The Great Synagogue/Beth
Israel, Orthodox
Elizabeth Street (adjacent
to Sheraton-on-the-Park Hotel), Sydney NSW 2000
Entrance: 166 Castlereagh
Street
Tel.: 02-9-267-2477
Fax: 02-9-264-8871
E-mail: admin@greatsynagogue.org.au
The Great Synagogue is one
of Sydney’s most beautiful, fascinating and historic heritage buildings.
Centrally located and facing Hyde Park, the Synagogue has stood on its
present site for well over a hundred years, since 1878, but the congregation
itself has a history going back at least fifty years before that date,
to the decade of the 1820’s. The formal establishment of the congregation
came on 2 November, 1831.
The ‘Great’ of the Great
Synagogue makes contrast to the two smaller places of worship that had
preceded it, namely the York Street Synagogue and the Macquarie Street
one, and because it reflected in its ritual and principles the historic
Great Synagogue in the City of London. An architectural competition
was won by Thomas Rowe, one of Sydney’s leading architects, who planned
a building in what was described as Transition French Gothic. The
foundation stone was laid in 1875 and consecrated three years later.
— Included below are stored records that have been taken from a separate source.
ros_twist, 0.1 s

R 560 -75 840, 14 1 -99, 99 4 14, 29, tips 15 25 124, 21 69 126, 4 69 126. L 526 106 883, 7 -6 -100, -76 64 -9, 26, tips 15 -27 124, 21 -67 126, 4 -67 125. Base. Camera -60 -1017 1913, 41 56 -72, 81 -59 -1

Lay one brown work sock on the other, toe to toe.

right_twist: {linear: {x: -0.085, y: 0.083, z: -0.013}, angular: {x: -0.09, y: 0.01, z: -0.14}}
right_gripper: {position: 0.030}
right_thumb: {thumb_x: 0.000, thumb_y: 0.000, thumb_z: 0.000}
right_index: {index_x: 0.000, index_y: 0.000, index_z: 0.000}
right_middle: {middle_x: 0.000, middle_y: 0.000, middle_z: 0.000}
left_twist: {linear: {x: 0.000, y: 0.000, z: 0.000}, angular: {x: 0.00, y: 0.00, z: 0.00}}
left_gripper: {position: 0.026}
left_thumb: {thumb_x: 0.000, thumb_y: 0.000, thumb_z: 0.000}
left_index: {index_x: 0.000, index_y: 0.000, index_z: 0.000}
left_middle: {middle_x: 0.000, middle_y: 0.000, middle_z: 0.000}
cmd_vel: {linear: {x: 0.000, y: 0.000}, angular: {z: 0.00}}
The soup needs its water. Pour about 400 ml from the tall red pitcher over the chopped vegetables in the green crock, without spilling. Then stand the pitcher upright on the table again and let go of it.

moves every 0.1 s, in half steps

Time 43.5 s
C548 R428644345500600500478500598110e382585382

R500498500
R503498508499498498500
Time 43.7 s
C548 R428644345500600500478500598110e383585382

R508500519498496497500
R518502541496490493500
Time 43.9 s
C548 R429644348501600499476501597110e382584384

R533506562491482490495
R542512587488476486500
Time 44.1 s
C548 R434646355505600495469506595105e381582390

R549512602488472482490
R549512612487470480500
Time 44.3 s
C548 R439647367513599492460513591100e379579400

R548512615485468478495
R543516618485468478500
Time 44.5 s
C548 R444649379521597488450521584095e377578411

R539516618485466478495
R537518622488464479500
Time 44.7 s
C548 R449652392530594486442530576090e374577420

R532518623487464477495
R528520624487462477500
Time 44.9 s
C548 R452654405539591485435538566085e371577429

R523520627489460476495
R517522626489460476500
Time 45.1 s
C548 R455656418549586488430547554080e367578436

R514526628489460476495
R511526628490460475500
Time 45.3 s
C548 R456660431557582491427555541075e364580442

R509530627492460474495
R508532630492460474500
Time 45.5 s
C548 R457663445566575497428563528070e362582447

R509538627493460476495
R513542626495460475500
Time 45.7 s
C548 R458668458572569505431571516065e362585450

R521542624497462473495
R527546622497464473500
Today the Synagogue is able
to incorporate a war memorial center, auditorium, library, education center,
offices and a Judaica shop. On one side is the Rabbi L.A. Falk Library,
and on the other the A.M. Rosenblum Jewish Museum (tel.: 9-267-2477.)
[The Great Synagogue:
History & Heritage, published by the Women’s Auxiliary of The Great
Synagogue, Sydney, 1993]
Rundle Street
The synagogue at Rundle
Street was built in 1850. It has an Egyptian Revival exterior and
interior. In the 1870s the synagogue was enlarged in the Norman style;
still later a further extension was made in the Victorian style.
Sydney Jewish Museum:
Holocaust and Australian Jewish History
148 Darlinghurst Road, Darlinghurst
NSW 2010 Australia
Tel.: (02) 9-360-7999
Fax: (02) 9-331-4245
The Sydney Jewish Museum
is dedicated to documenting and teaching the history of the Holocaust.
Housed in the historic Maccabean Hall , the museum presents visitors with
an elaborate critique of the best and worst of humanity. Its two
permanent exhibitions, Culture and Continuity and The Holocaust, challenge
visitors’ perceptions of democracy, morality, social justice and human
rights and are testimony to the fortitude and endurance of the human spirit.
The museum houses, also, a museum shop, a resource centre, and a fully
kosher facility (Café Macc).
York Street Synagogue
The first formal synagogue in Australia
was designed by James Hume who had previously been associated with some of Sydney’s
finest buildings. The foundation stone was laid in 1842 and consecration
was 2 April, 1844. The York Street Synagogue was commodious (it had seating
for 500) and elaborately furnished. Its Ark, larger and even more impressive
than that in Bridge Street, is also extant. The exterior was described
as being in the Egyptian style; similar buildings, still extant, were erected
by the congregations in Hobart (1845) and Launceston (1846).